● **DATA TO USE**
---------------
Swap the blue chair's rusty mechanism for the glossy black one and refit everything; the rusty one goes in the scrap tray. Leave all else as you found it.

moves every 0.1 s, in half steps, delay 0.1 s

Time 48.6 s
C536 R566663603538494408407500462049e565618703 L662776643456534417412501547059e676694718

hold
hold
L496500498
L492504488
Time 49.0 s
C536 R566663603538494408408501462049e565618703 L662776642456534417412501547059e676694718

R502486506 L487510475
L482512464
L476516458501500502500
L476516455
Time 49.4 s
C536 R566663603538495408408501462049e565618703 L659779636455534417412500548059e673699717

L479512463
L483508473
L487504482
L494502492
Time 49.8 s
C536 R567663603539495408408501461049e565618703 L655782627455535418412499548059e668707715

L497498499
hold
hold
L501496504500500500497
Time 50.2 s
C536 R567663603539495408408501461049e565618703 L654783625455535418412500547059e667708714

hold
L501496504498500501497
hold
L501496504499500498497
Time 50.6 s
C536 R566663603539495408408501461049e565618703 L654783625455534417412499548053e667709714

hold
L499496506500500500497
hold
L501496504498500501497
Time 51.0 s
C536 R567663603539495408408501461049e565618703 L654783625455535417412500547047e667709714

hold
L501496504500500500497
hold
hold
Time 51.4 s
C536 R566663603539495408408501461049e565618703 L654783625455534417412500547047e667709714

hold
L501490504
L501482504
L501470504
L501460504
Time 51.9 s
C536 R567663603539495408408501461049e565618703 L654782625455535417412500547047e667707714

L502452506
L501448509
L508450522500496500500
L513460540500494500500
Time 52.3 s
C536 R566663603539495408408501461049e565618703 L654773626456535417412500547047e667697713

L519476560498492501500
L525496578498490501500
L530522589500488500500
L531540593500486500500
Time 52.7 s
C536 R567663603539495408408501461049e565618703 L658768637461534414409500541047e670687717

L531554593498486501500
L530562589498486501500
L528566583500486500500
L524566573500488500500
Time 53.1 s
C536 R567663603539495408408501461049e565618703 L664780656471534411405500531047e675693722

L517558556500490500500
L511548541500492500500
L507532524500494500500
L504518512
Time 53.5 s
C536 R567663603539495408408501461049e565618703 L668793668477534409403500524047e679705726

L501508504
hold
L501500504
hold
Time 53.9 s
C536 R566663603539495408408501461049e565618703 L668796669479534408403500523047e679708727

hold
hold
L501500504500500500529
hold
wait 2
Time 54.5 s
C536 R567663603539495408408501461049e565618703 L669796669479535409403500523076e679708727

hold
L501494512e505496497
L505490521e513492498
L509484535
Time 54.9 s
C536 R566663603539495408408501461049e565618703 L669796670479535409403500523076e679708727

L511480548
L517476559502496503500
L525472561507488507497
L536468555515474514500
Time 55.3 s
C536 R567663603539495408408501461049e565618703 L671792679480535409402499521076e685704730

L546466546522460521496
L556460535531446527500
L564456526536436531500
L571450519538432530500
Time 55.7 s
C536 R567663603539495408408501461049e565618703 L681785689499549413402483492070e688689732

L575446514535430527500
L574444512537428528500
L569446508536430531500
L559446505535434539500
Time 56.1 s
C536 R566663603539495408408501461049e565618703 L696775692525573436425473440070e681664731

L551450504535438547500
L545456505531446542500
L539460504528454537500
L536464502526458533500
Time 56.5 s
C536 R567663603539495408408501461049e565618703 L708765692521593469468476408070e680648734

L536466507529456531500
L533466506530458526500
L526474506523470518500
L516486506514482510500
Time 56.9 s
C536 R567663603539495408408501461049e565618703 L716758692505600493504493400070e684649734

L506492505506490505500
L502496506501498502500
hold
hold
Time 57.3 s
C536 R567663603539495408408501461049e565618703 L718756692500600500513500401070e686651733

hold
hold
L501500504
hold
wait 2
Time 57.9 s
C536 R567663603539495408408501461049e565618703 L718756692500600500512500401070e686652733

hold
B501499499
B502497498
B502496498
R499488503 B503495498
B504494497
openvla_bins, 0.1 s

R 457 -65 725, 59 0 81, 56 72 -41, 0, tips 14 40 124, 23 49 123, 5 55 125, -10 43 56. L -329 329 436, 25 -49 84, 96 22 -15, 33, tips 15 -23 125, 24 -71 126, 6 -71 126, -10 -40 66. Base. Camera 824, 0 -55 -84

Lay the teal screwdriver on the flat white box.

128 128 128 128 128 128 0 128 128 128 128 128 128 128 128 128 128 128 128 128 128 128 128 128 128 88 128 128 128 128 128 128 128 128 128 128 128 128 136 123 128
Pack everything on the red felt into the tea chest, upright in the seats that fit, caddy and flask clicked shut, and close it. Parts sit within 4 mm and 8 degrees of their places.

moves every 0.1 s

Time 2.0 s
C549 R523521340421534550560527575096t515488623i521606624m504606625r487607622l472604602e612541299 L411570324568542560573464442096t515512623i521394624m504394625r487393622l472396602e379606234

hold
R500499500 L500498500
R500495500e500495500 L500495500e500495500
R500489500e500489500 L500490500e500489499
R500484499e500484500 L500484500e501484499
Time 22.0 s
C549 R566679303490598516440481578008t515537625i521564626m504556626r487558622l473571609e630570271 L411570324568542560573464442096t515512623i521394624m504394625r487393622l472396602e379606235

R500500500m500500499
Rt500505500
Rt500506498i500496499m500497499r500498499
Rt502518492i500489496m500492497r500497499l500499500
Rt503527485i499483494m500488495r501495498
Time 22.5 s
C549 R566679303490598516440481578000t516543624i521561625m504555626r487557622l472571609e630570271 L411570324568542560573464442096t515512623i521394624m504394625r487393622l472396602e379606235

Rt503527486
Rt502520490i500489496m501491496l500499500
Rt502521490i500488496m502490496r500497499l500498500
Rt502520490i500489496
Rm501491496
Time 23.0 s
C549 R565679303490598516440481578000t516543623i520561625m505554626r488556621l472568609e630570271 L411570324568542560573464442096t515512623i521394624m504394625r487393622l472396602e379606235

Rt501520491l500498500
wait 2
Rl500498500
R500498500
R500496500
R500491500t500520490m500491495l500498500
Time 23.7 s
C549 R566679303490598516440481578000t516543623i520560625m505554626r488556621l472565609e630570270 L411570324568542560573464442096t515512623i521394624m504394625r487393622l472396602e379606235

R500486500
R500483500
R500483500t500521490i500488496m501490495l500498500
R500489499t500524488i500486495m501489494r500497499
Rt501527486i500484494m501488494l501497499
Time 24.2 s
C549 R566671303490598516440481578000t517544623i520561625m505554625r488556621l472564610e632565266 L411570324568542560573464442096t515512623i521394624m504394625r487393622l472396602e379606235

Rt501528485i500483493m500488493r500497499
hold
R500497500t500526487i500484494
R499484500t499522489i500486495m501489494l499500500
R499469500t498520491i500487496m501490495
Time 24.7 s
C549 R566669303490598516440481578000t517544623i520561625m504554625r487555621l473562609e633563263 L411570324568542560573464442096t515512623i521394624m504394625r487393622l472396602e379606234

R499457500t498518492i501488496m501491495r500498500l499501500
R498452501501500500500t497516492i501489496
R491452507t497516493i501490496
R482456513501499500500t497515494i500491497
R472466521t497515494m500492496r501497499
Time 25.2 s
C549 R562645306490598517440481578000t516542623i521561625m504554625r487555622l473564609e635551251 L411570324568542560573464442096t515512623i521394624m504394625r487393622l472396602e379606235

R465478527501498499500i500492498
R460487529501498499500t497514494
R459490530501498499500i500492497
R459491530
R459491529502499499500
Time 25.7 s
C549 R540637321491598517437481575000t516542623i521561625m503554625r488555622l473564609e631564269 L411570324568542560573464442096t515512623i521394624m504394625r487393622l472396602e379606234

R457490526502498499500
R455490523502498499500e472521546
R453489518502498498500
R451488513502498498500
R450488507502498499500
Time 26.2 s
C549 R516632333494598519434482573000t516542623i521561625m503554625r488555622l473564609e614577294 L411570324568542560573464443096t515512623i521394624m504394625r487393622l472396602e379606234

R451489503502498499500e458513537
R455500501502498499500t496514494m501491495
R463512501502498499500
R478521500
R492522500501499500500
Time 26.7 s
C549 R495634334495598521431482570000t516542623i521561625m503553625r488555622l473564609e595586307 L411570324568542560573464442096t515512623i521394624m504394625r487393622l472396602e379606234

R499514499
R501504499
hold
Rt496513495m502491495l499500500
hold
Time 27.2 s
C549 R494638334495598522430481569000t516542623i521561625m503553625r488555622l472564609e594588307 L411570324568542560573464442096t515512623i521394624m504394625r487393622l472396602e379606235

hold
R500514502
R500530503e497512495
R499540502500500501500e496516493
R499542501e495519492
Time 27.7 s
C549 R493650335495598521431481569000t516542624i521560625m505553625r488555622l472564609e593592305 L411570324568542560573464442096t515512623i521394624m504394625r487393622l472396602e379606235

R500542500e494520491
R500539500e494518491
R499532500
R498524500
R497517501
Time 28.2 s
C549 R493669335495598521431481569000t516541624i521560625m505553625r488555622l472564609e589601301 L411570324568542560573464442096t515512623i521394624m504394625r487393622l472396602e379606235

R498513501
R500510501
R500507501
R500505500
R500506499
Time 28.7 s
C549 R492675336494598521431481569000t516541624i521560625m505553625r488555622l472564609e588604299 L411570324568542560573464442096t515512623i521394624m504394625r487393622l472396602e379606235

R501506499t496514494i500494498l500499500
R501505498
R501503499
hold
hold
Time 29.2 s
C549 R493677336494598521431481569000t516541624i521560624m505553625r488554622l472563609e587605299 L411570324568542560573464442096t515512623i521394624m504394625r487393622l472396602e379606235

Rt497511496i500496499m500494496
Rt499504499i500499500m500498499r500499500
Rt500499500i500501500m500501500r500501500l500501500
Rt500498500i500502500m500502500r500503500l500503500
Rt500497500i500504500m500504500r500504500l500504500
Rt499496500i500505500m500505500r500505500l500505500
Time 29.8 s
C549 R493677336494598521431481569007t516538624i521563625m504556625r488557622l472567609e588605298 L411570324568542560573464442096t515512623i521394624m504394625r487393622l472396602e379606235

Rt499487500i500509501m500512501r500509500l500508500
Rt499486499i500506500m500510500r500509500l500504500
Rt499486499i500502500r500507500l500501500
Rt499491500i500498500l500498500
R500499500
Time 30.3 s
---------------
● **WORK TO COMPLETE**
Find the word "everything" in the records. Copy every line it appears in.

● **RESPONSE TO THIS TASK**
Swap the blue chair's rusty mechanism for the glossy black one and refit everything; the rusty one goes in the scrap tray. Leave all else as you found it.
Pack everything on the red felt into the tea chest, upright in the seats that fit, caddy and flask clicked shut, and close it. Parts sit within 4 mm and 8 degrees of their places.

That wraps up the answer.